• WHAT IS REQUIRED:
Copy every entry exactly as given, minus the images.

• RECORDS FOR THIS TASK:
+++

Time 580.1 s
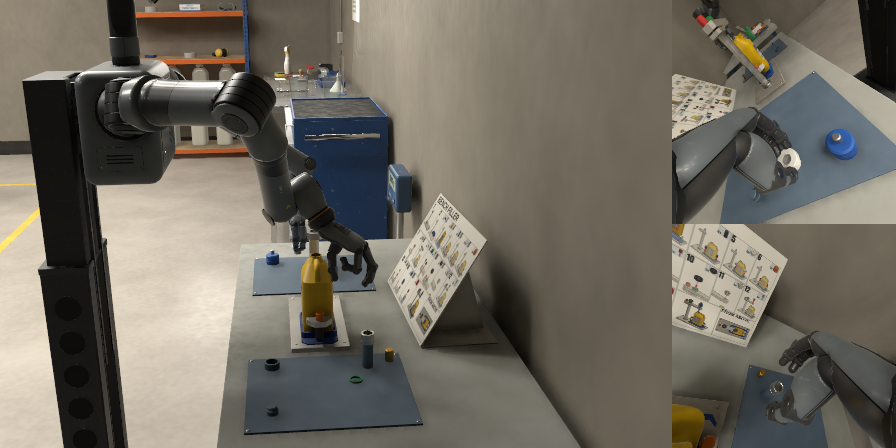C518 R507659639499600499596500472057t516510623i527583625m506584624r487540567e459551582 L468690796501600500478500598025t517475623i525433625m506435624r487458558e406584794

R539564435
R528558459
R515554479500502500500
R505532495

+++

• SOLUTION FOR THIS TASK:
Time 580.1 s
C518 R507659639499600499596500472057t516510623i527583625m506584624r487540567e459551582 L468690796501600500478500598025t517475623i525433625m506435624r487458558e406584794

R539564435
R528558459
R515554479500502500500
R505532495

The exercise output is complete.